健康ニュース 1月15日号 餅つき中止を考えよう

     

「ノロウイルスが大流行の兆し」というニュースが流れ始めたころ、商店街や幼稚園などの行事である餅つきを中止するという報道が目につきました。市民とのつながりを期待していたであろう商店街、楽しみにしていたはずの幼稚園児はさぞがっかりしたことでしょう。

 餅つき中止を決定、というある地区の行政担当者に確認したところ次のような回答がありました。「行政としてはノロウイルスが流行っているから中止せよ、ということは指導していません。各団体や幼稚園などが責任をもって衛生管理を徹底してやってもらえばいいことです。餅つきをするという相談を受ければそれなりの衛生上の指導はおこないます。例えば手にはビニール製の手袋使用が望ましいとか、飛び入りで餅つきを希望する人には断った方が無難です、というように。ただしあくまでもアドバイスです」とのことです。

 餅つきは、ハレの日の行事であり、わが国の食文化の代表的なものの一つと言えます。ノロウイルスが流行っているから、ノロウイルスが怖いからと言って右へならえの中止はいかがなものでしょうか。日本の伝統食を守ろうという数々の団体、グループが中止に反対、継続を!といった声が聞こえてこないことも不思議であり残念です。

 各地の行事での餅つきを生業としている関係者に聞いてみました。「室外での餅つきは、衛生上は大変リスクがあります。業者として自分たちが搗いたおもちで食中毒などが出ては命取りです。従って①おもちを搗く人、返す人の手洗いはもちろん下痢をしていないかなど徹底した健康管理を実施しています。②道具の臼と杵などは徹底して消毒をしてから使用します。
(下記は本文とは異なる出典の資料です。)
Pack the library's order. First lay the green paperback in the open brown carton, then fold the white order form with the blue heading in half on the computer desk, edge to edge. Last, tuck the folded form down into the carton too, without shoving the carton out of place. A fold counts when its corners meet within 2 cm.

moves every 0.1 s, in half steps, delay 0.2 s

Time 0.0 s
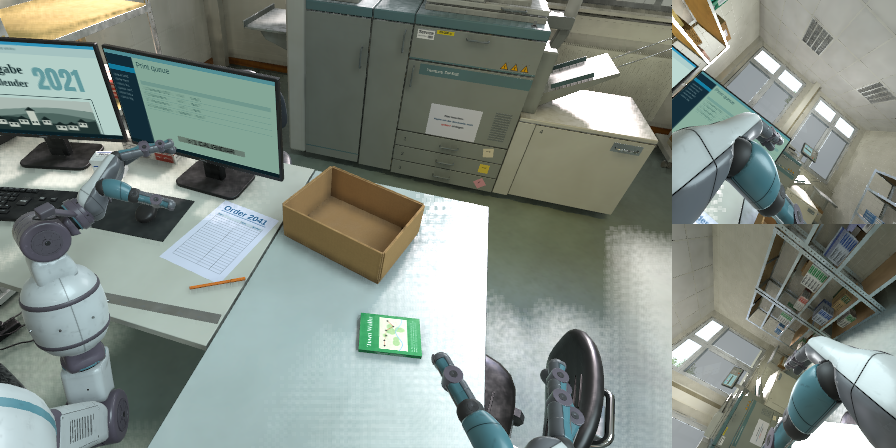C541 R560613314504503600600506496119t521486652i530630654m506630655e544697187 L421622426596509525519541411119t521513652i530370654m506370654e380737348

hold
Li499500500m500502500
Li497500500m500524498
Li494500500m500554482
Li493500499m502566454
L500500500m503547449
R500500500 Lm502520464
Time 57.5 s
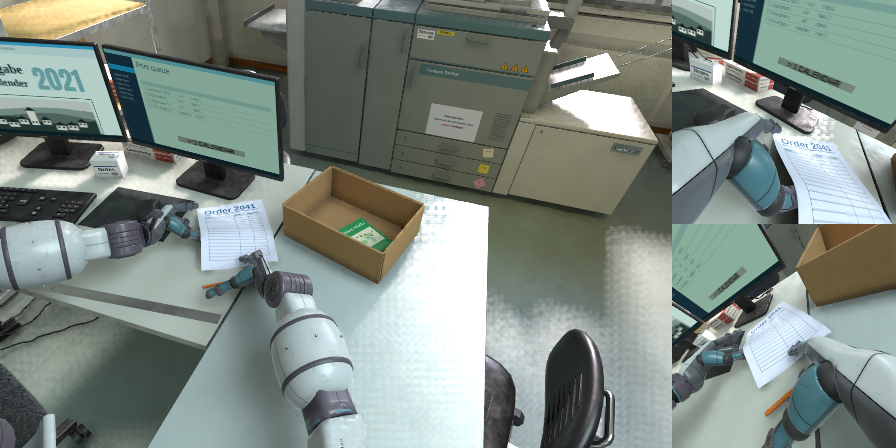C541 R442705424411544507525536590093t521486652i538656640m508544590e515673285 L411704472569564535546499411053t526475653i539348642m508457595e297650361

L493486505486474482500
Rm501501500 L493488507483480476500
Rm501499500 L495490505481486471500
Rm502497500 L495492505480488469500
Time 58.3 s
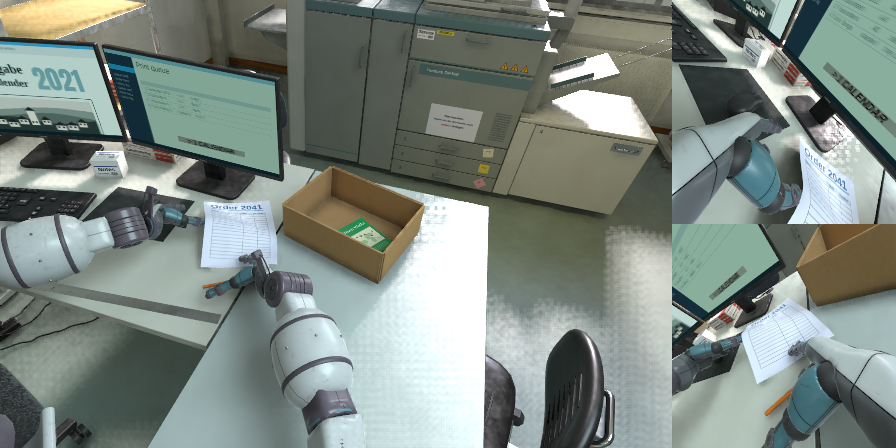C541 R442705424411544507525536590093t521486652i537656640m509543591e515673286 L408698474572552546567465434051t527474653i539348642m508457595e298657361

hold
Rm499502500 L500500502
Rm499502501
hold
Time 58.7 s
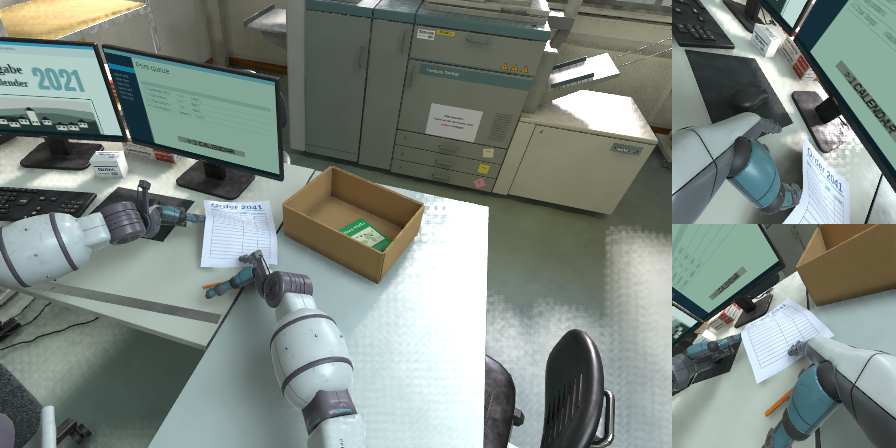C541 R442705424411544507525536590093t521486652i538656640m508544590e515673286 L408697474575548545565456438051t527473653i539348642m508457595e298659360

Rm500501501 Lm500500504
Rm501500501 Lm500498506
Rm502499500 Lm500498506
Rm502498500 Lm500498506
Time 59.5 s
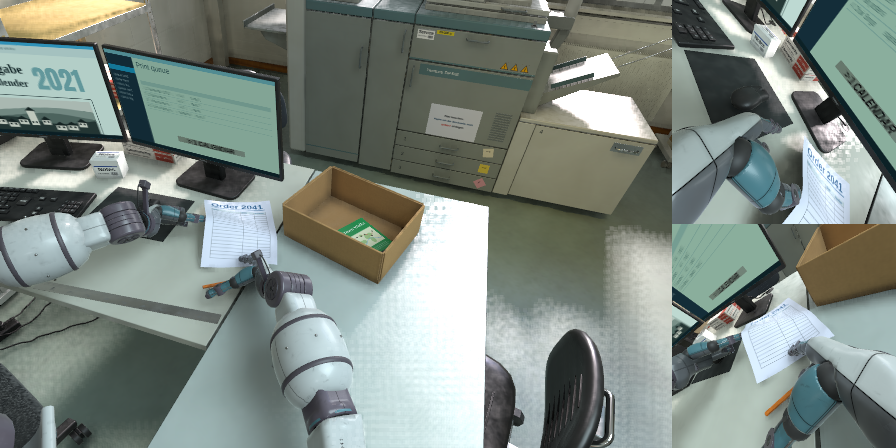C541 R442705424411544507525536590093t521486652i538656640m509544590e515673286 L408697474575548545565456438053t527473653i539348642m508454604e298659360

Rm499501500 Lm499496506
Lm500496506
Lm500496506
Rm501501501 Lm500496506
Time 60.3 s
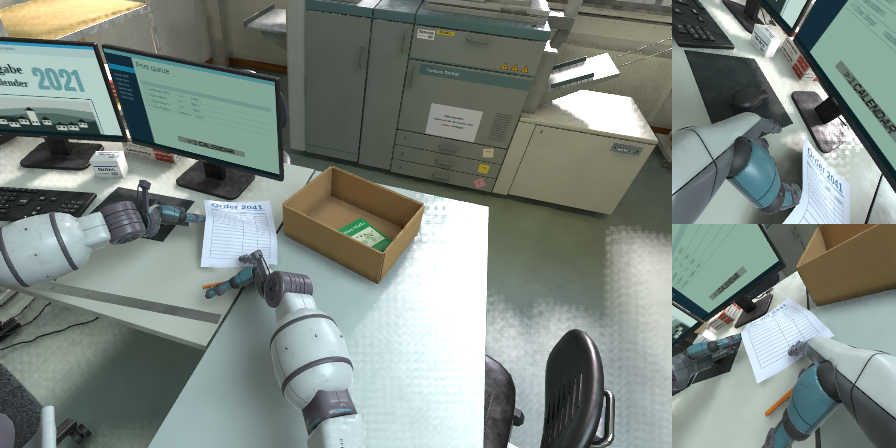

③作業をする人はエプロンなどの使用を守り、飛び入り参加者は認めないこととしています。④子供向けの餅つきを子供たちがやる時は、搗いた餅は鏡餅などに使用し、搗きたての餅を食べてもらうとしたら自分たちが搗いたものを使うようにしています。⑤使用する手水などは頻繁に交換することです。⑥作業員にはノロウイルスはアルコール消毒では効果なしと言うことを徹底して言い続けています。⑦室外での餅つき時は周りに水撒きをするなど風による異物混入などを防ぐようにしています」などの解答でした。

  行政の中止命令を受け入れずに餅つきをして、その結果万が一にも食中毒が発生しては、取り返しのつかないことになりかねません。ゆえに手っ取り早く中止のアドバイスを受け入れているのかもしれません。

 が、一方では日本を代表する伝統行事とか、子供にも楽しんで欲しいという発言があるのも当然です。

 餅つきを見た子供に「何をやっているの?」と聞かれた親が「お餅をついているのだよ」と答えたそうです。すかさず子供が「機械でやればいいのにね」と不思議そうな顔をしたということです。こんな子供がこれ以上増えないように、と願うのは小子だけではないと思いたいのですが・・・。餅つきは一人ではできません。みんなと共同作業をしながらハレの日のお祝いをする、という昔からの言い伝えがあります。何としても次世代の子供たちにも伝え残したい伝統です。